Wednesday, 24 April 2013


I spend a lot of time trying to motivate myself.  I have a perfectionist streak and am convinced that everyone else is working harder and better than me. Every time I read about a writer who has been published and/or had other success before they're 30, I feel like I'm lagging behind. It's time to realise I'm not in a race.

I lost sight of the value of stepping back. When you paint a large canvas, you have to step back at frequent intervals to see how the whole looks. Focusing on the detail makes you lose sight of the bigger picture and you can no longer see the whole. You may have to leave the room and come back later, when you can see the canvas with fresh eyes.

It's the same for writing: stepping back is essential to get a clear view.

It's relatively easy to see the importance of stepping back in the case of individual projects. Most of us learn that setting a draft aside for a length of time, whether it's for several weeks or just several hours, can help our rewriting/editing to be more effective. But how often do we remember to step back from our writing as a whole?

I'd been dashing around trying to write as much I could, making long to-do lists of all the stories I needed to draft or rewrite or edit or enter in a competition. Although I knew my priorities were the two projects that came out of my MA dissertation, a short story collection and a novel, I found myself neglecting them. I was procrastinating by doing work that didn't matter as much as my priorities. I tried putting my priority projects at the top of my to-do lists, but had limited success. I would either work on other projects or not work at all.

So I tried a drastic solution: I gave myself permission to stop writing. No to-do lists, no deadlines, no goals. All I asked of myself was time to consider how I wanted to continue with my writing career.

This time has been invaluable.
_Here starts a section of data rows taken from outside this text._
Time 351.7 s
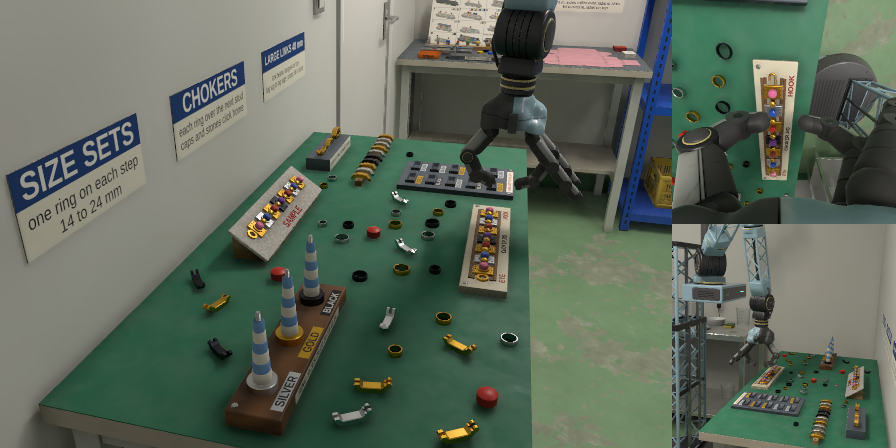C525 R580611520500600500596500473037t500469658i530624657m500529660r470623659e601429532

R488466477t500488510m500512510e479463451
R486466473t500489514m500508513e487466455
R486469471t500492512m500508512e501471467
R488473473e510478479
It's given me the chance to reflect on the kind of writer I want to be and the break from stressing about my (lack of) progress has let me recharge. And the weird thing is, I've done far more work on my novel!

When you have mental health issues, it's essential to place your wellbeing ahead of everything else in life - even writing. If my mental illness worsens, I can't write. However, recharging is beneficial for everyone. It helps realign your priorities and refreshes you. As a result, you find time to do the things that are most important to you. In my case, that's working on my priority projects and letting other writing take a backseat.

It also means accepting that I'm not in a race - it's more of a solo run. Obsessing over my perceived failures and being a perfectionist is detrimental, because there's no one else to compete against. I've tried competing against myself in the past and discovered it gets me nowhere. There's no point in sprinting to the finish line; it's crucial to enjoy the run.

After all, an artist doesn't build a career on exquisite details if the rest of the canvas is a mess: he/she must produce superb paintings, which accumulate to create an exquisite portfolio.